How can progress be measured?
“You always have to start from a reasonably sold baseline,” said John. “It’s tricky, because there’s not always a clear start point. It’s always useful to establish those parameters from the start. When we work with fertility clinics, for example, we look at the number of staff they have, the number of patients, the treatments that they are having. Then we look at the amount of lag time for getting people through their treatments. Those are metrics that we can easily measure. We often try to engage with our clients and ask: what is your current pain point? If we could remove friction from that aspect of the flow, would that make the most difference to you?”
From Alder Hey, Kate stressed the importance of building progress measurement and the benefits realisation approach into project and deployment processes. “We have what we call drive and watch measures for our key progresses – drive being the ‘big ticket’ items and the watch measures being the smaller things we keep an eye on as we go. For each programme, we have a really clear set of measures which are categorised in this way and tracked over time. That can then lead into looking at things like quality benefits, productivity benefits, or cash-releasing benefits.”

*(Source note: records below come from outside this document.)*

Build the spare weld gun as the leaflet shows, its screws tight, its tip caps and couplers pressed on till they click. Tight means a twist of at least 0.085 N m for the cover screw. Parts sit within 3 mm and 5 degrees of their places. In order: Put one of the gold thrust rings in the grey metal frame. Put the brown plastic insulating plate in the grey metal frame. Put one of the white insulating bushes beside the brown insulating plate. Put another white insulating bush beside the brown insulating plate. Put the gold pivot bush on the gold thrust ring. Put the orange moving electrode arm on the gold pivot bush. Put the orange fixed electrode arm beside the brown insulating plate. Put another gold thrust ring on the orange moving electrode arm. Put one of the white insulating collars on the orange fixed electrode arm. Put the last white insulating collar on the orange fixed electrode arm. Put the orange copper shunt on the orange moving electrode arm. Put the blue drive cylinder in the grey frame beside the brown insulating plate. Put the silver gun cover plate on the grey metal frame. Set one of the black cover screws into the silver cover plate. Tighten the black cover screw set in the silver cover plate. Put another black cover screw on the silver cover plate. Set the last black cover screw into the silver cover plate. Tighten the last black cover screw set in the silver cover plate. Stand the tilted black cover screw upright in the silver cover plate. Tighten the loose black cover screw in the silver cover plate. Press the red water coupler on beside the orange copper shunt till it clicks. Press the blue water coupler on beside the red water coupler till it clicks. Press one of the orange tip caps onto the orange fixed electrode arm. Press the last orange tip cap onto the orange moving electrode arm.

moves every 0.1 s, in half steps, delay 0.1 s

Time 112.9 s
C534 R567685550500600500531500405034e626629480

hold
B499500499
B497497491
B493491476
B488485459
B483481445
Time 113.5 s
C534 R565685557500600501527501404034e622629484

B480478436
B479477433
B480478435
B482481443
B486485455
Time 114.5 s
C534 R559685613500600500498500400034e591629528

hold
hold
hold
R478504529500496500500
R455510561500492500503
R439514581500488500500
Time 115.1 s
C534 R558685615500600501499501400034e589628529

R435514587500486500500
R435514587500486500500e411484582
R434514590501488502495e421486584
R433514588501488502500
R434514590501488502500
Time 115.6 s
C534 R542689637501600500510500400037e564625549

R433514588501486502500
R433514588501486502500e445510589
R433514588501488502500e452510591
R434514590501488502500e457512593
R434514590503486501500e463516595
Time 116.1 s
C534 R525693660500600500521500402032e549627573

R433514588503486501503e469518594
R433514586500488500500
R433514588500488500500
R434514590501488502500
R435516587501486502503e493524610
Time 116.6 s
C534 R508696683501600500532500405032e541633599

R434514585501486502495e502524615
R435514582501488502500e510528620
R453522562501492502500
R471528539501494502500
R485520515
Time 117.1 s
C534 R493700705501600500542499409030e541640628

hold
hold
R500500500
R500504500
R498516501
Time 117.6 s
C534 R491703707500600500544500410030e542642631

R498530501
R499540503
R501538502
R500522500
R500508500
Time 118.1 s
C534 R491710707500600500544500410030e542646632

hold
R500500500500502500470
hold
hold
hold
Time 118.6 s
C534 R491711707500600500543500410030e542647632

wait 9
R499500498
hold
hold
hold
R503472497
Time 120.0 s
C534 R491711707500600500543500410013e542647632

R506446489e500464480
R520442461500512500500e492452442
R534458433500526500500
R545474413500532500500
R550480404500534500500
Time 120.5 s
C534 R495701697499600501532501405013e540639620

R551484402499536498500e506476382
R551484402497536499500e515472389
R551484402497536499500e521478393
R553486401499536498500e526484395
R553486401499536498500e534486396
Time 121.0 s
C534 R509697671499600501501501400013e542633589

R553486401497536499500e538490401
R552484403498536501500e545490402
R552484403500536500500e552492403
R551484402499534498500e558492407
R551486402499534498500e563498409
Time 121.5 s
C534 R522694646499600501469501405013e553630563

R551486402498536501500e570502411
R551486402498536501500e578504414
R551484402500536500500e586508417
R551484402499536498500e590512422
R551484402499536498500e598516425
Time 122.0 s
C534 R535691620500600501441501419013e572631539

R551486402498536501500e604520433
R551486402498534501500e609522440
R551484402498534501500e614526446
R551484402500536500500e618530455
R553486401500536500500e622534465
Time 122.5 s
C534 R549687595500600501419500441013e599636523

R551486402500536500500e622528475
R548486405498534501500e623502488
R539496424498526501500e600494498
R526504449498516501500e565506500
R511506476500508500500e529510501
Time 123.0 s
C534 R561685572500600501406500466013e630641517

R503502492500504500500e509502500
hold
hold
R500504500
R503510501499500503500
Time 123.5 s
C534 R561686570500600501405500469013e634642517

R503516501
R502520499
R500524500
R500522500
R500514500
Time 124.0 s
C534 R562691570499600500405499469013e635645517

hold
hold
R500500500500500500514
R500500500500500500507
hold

Chris agreed that having the benefits realisation approach is vital, especially for larger projects bringing transformational change to the organisation. “We usually consider the digital part of these programmes to be an enabler – often digital has played a role alongside other factors and teams, but it’s important to ensure that it gets included when reviewing a project. That helps to prove the merits and the investment into digital.”
He also shared the view that the NHS should look at how “overall experience” can be measured with regards to the complex set of systems in use within NHS organisations. “We have the staff satisfaction surveys and so on which often raise issues with ease of use around IT and modernity of systems. We have started to look into using a system usability scale, and that can help to surface some of the issues. For example, one of the things where interoperability projects don’t tend to do so well, with two connected systems, is the fact that it’s often not easily flagged to the user when something isn’t working. Data doesn’t update or doesn’t become available or there’s a difference between one system to the next. It means there’s a blind spot, and usability scales are useful to highlight those so you can look into dealing with them.”
Many thanks to Kate, Chris and John for joining us and for sharing their insights.